1. 6 May 1949 - Starways first aircraft, a Percival P.16 Petrel, destroyed after crashing at BroomHall airfield, Pwllheli
2. 28 March 1956: Douglas DC-3 (registered G-AMRB) was on a positioning flight from Liverpool to Glasgow in readiness for a charter the next day to Lourdes. While on approach to Glasgow Renfrew Airport, the aircraft struck a hill at Largs (Ayrshire), cause reported as pilot error. No passengers were carried and one of the three crew died.

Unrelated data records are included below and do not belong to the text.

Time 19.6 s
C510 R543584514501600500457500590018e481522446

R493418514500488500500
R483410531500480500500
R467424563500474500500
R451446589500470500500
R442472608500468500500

3. 19 June 1961 - Douglas DC-4 (registered G-ARJY), crashed after overshooting the runway at Dublin-Collingstown airport. On approach, the plane suddenly veered to the left, skidding along the ground to end up straddling the main road to Belfast. Heavy rain on the night was blamed for the accident. On board were 4 crew and 64 passengers travelling from Tarbes to Dublin. No one was hurt, but the aircraft was damaged beyond economical repair. The lack of casualties was attributed to the quantity of Holy Water being carried by pilgrims returning from Lourdes. Pathé News filmed the investigators attending the crash site.
4. 17 September 1961 - Douglas DC-4 (registered G-APIN) destroyed on the ground of Kamina airport by outlaw Katangan fighter-aircraft. The DC 4 was on loan to the United Nations (ONU) during the Congo Crisis as a troop carrier.